罷了罷了,來這裡這麼久了,還是習慣用常世的思維去思考修仙的時候遇到的種種問題。
這些也還罷了,整個詭異的建築羣通體都是赤紅色的……每個角落用的都是同一種材料,上官瞅了半天,這特麼不是聖靈石嗎?
剛纔還在琢磨去哪裡才能搞到稀有的聖靈石,天空就飄過一座聖靈石的——礦??
上官流霆雙眼放光,要是能把這個建築羣打下來,夠《瀟湘圖》裡的時間法陣啓動個百八十年的了。
到時候把師哥師姐拽進圖裡,讓師父在外面守護,呆個在裡面呆個幾百年,外面才幾年的時間。

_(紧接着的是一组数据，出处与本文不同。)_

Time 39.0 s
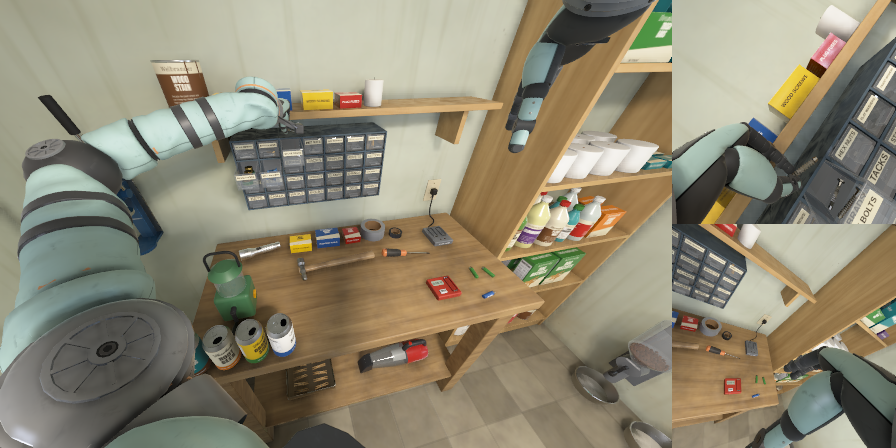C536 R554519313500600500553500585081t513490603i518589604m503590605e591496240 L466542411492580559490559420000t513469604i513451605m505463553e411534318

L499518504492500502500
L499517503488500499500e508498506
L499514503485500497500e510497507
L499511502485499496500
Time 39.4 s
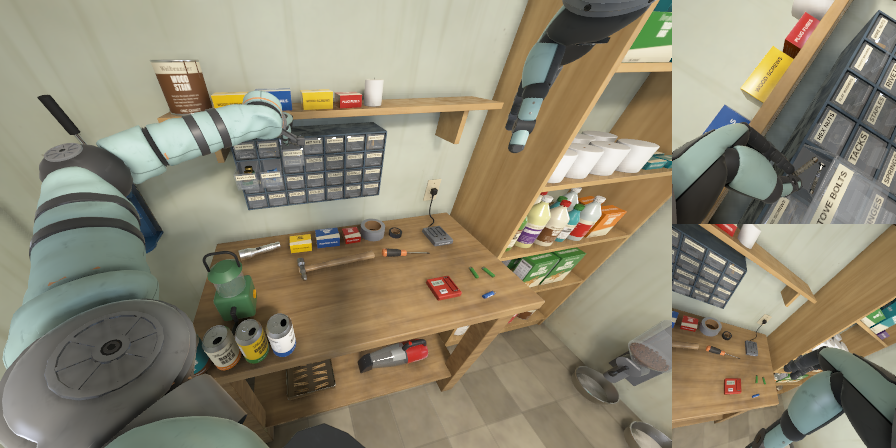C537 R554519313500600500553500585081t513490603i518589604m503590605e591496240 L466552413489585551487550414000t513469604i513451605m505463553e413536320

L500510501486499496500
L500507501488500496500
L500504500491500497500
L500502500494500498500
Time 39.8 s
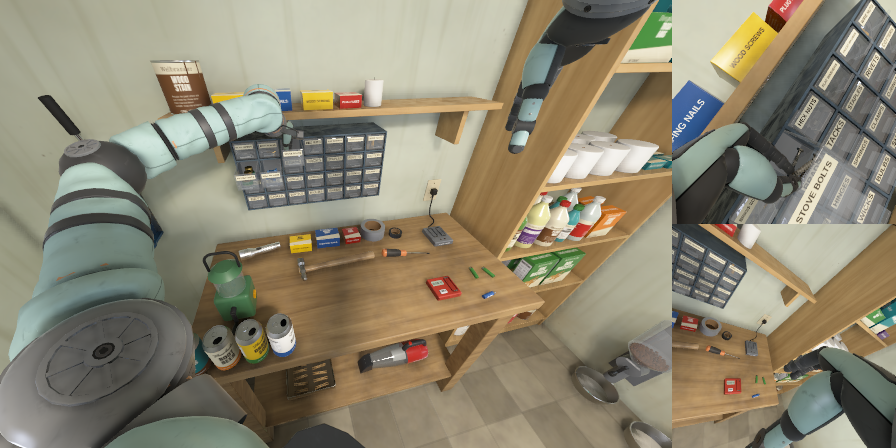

然後再去西荒聖地,跟饕餮窮奇拼一下也不是什麼不可想象的事情。
以上屬於做美夢的範疇。
聖靈石本身的顏色和氣場,會給人非常舒服和溫暖的感覺。
但是頭頂這個整片都用聖靈石打造的建築羣,卻讓人感知到無限的淒涼和陰森。
巨大的反差像情緒上的無底洞,非要用一個比喻具體形容的話。
如同一襲奢侈華美的金線珠翠錦袍,包裹着一具被鼠啃蟲咬的屍體,而且還是快要詐屍的屍體。

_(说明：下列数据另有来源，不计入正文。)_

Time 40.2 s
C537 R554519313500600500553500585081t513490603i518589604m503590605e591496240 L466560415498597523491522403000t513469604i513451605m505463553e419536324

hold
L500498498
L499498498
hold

“一股陰森森的感覺……”莫金樽擡頭盯着建築羣喃喃自語道。
師徒幾個人正在下面合計,建築羣附近忽然出現了烏泱泱的一衆異獸戰車。
每隻異獸都是瑞氣神華,麟甲森然。
兩隻一組或者四隻一組拉着一輛戰車,聲音轟隆作響,碾壓過處,驚天動地。
剛纔的震動,應該就是這些戰車由遠及近,對地面產生的共鳴。
每輛戰車上都坐鎮一個到兩個氣度不凡,修爲莫測的強者。
四方雲動,八方戰車,硬是把空中建築羣圍了個水泄不通。
上官流霆對這些戰車無比熟悉:“五大神域的人。”
原傾璃如煙般的柳葉眉微蹙:“五大神域的人來這裡做什麼?”
是啊,五大神域在十大洞天的修仙士心裡,無異於可望不可及的存在。
凌志神域的因爲禮節,在仙門弟子自治大賽上隨手送個禮物,都是八荒六合傘這個級別的。
現在從戰車的數量,和服飾的差異性上來看,五大神域的強者基本都在這裡。
“不會是也想挖礦吧?”上官忽然冒出來這麼一句。
歐陽薰轉頭詫異地問:“挖礦?挖什麼礦?”
“啊?沒什麼,我合計他們是不是想要這堆聖靈石。”
莫金樽一拂塵打在小徒弟腦袋上:“你這個腦子是做什麼用的?聖靈石雖然難得,但也不是什麼非常稀罕的物件兒,至於五大神域的人這麼浩浩蕩蕩地來挖礦?”
上官揉了揉頭:“一塊兩塊的不稀罕, 整座建築羣都是聖靈石做的,可能就……稀罕了唄……”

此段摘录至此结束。